Memory limits via allocation sampling

[SquidDev]

One of Cobalt's weaker points is that it does not impose any limits on the amount of memory the VM can use. Ideally CC: Tweaked would switch over to a more native-style VM which does support this (see https://github.com/cc-tweaked/CC-Tweaked/issues/769), but I think that's a long way away.

Unfortunately, it is impractical to track every single allocation - this would make the implementation significantly more complex, and incur a massive overhead.
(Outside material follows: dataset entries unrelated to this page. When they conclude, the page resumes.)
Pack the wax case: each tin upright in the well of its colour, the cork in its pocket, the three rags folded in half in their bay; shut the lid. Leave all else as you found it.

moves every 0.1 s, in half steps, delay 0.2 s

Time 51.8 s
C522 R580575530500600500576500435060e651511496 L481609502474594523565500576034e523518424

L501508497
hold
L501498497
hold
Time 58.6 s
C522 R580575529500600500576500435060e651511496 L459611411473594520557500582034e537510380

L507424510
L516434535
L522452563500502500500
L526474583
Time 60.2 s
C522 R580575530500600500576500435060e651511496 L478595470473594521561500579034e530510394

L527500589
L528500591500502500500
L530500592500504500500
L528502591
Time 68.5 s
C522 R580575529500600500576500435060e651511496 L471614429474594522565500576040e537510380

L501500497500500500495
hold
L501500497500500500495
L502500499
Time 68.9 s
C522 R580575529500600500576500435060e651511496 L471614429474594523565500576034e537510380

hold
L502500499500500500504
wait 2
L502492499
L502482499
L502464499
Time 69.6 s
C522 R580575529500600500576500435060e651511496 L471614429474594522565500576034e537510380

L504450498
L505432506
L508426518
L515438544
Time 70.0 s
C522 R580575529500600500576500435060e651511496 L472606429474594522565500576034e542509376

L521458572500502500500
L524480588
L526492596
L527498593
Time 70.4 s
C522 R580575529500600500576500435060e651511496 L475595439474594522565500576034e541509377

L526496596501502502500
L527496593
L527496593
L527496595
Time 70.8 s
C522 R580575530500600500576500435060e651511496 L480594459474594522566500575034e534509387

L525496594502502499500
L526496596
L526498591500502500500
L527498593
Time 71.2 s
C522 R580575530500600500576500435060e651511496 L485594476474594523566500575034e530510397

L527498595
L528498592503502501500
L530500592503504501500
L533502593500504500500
One alternative idea, inspired by this OCaml package (though perhaps obvious in retrospect) is to monitor a small sample of our allocations, and estimate actual memory usage based on those. To further simplify things, I propose we only track array allocations: memory usage will be higher than our estimate, but it should still be bounded by some constant factor (2-3x?).

Implementation

• Add some Allocator class, which provides a newTypeArray(LuaState, int size) method for the various core types (byte, LuaValue, a generic T), as well as a corresponding resizeArray.
• The LuaState is augmented with three fields:
  • int allocationCounter: Tracks how many allocations are left before we take another sample.
  • final long maxMemory: The maximum memory we can allocate.
  • AtomicLong currentMemory: The current memory. Note this needs to be atomic as we'll decrement it from another thread.
• When allocating an array, we compute the size of this array in bytes. If the size of the array is larger than a constant (16KiB?) or if decrementing the allocation counter would take it to < 0, then:
  • If this allocation would take us above the maxMemory, then error.
  • Otherwise, increment currentMemory and add this object to a queue of WeakReferences.
  • Update allocationCounter to be a random number between 0 and 2 * our sampling rate (probably 1k). This provides a very basic form of abuse mitigation, by making which allocations are sampled non-deterministic.
• This reference queue is polled on a separate thread (it can be shared across all Lua VMs). Each WeakReference stores its original size and a reference to the owner's currentMemory. When the weak reference is poled, we decrement its owner's memory.

Concerns

The main concern here is this is heavily tied to Java's GC. It's possible the Lua VM could no longer hold a reference to a large object, but the GC hasn't got to it yet, so the currentMemory is still large.

It might be safer to set the max memory to something arbitrarily high (1GiB?) and expose the memory usage via a metric. This way we can get a better idea of the current behaviour before doing anything more drastic.

[SquidDev]

An alternative approach would be to use JVMTI's allocation sampling to handle it for us. I think this is probably a bad idea (it requires native code, and even if we just enable it for CC's threads, I'm not sure what performance it has on the whole VM[^1]), but worth mentioning at least.

[^1]: The JEP mentions it's a 1% performance overhead with an empty handler, increasing to 3% for something which tracks each allocated object. Which isn't massive, but across the whole of Minecraft would be unacceptable!

[SquidDev]

One issue which has only just occurred to me, is that while allocation sampling is fine for monitoring "normal" computers, it's not safe against adversarial attacks.

The main issue is that not all allocations are tracked (which is intentional, as otherwise this would come with massive overhead!). This means that if you have an oracle to detect whether an allocation was tracked or not, you can retain references to non-tracked objects and drop references to tracked ones. This means your tracked memory remains constant, but actual memory continues to grow!

There are some obvious oracles (collectgarbage("count")) which we could block, but more problematically receiving a "out of memory" error is itself an indicator that the object was probably tracked. This means we could write a program like follows:

local tbl = {}

-- Fill tbl with 0s until we OOM
local i = 1
while pcall(function() tbl[i] = 0 end) do i = i + 1 end

-- Now fill tbl with untracked strings.
local i = 1
while true do
  local ok, res = pcall(string.rep, " ", 1024)
  if ok then
    -- Allocation wasn't tracked, keep a reference to it
    tbl[i] = i
    i = i + 1
  else
    -- Out of memory, try again
  end
end

I honestly don't know if there's a good solution to this :/.

[SquidDev]

I think the best solution for now is probably to not impose any memory limits at all (thus removing the oracle) and just provide monitoring tools on the CC:T side.